Robin Hood: 7 myths about the legendary outlaw of Sherwood Forest
We know, or think we know, quite a lot about Robin Hood – the heroic archer in English folklore who supposedly robbed the rich and gave to the poor – but hard facts about him are decidedly thin on the ground. Here, we look back at our article written by the late historian David Baldwin busting some of the most popular myths surrounding the legendary archer...
Robin Hood was a real person
Robin Hood is an invented, archetypical hero, whose career encapsulates many of the popular frustrations and ambitions of his era. Robin (or Robert) Hood (aka Hod or Hude) was a nickname given to petty criminals from at least the middle of the 13th century – it may be no coincidence that Robin sounds like ‘robbing’ - but no contemporary writer refers to Robin Hood the famous outlaw we recognise today.
There were men like Robin Hood, however, such as fugitives who flouted the harsh forest laws [unpopular laws that retained vast areas of semi-wild landscape over which the king and his court could hunt], and these fugitives were largely admired by the oppressed peasantry. But the individual(s) whose deeds inspired the legend of Robin Hood may not have been called Robin Hood from birth, or indeed even during in his own lifetime.
Robin lived during the reign of Richard the Lionheart
Robin Hood is often portrayed as the enemy of the ambitious Prince John and the ally of his brother, the imprisoned Richard the Lionheart (1189–99), but it was Tudor writers of the 16th century who first brought the three men together in this context.
Alternatively, Robin Hood has been identified (not very convincingly) with one of a number of Robin Hoods mentioned in the Wakefield Court Rolls during the reign of Edward II (1307–27), and, more probably, as a disinherited supporter of Simon de Montfort, who was slain at Evesham in 1265.
All we can say with certainty is that Robin the Outlaw had entered popular mythology by the time William Langland wrote The Vision of Piers Plowman in 1377. In it, Sloth the chaplain says: “I kan nought parfitly my Paternoster as the preest it syngeth, But I kan rymes of Robyn Hood and Randolf, Erl of Chestre.”
Unfortunately, it is not clear if Robin was associated with Ranulf ‘de Blundeville’, earl of Chester (d1232) in some way, or if the ‘rymes’ about them sprang from entirely separate traditions.

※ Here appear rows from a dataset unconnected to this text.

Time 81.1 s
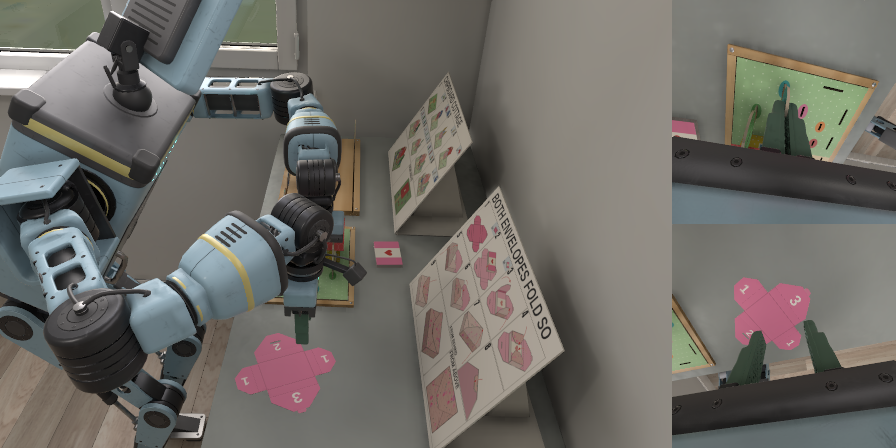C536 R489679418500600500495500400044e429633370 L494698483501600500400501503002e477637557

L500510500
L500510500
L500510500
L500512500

Robin Hood was a philanthropist who robbed the rich to give to the poor
It was the Scottish historian John Major who in 1521 wrote that “[Robin] permitted no harm to women, nor seized the goods of the poor, but helped them generously with what he took from abbots”.

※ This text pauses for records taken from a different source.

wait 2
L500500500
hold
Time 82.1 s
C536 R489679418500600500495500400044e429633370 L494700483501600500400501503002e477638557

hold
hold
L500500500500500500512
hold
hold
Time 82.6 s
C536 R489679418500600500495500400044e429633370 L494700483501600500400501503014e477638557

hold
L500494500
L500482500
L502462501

But earlier ballads are more reticent: the longest, and possibly also the oldest, rhyme or ballad about Robin Hood is The Lyttle Geste of Robyn Hode, believed to have been written down c1492–1510 but probably composed c1400. It concludes with the comment that Robin “did poor men much good”.
But while Robin is willing to lend to a knight who finds himself in financial difficulties, in The Lyttle Geste and in other early ballads there is no mention of money being distributed among the peasants or of society being reordered to their advantage. On the contrary, stories that have the outlaws mutilating a vanquished enemy and even killing a child on one occasion show them in a quite different light.
The many faces of Robin Hood
Robin Hood is a legend – but was the medieval outlaw and expert archer also a real man? Whoever the figures were who inspired the Robin Hood story, it’s almost certain that none of them stole from the rich to give to the poor
Robin was a dispossessed nobleman, the Earl of Huntington
Again, there is no real basis for this theory – the Robin of the early ballads is always a yeoman, and his attitudes are those of his class.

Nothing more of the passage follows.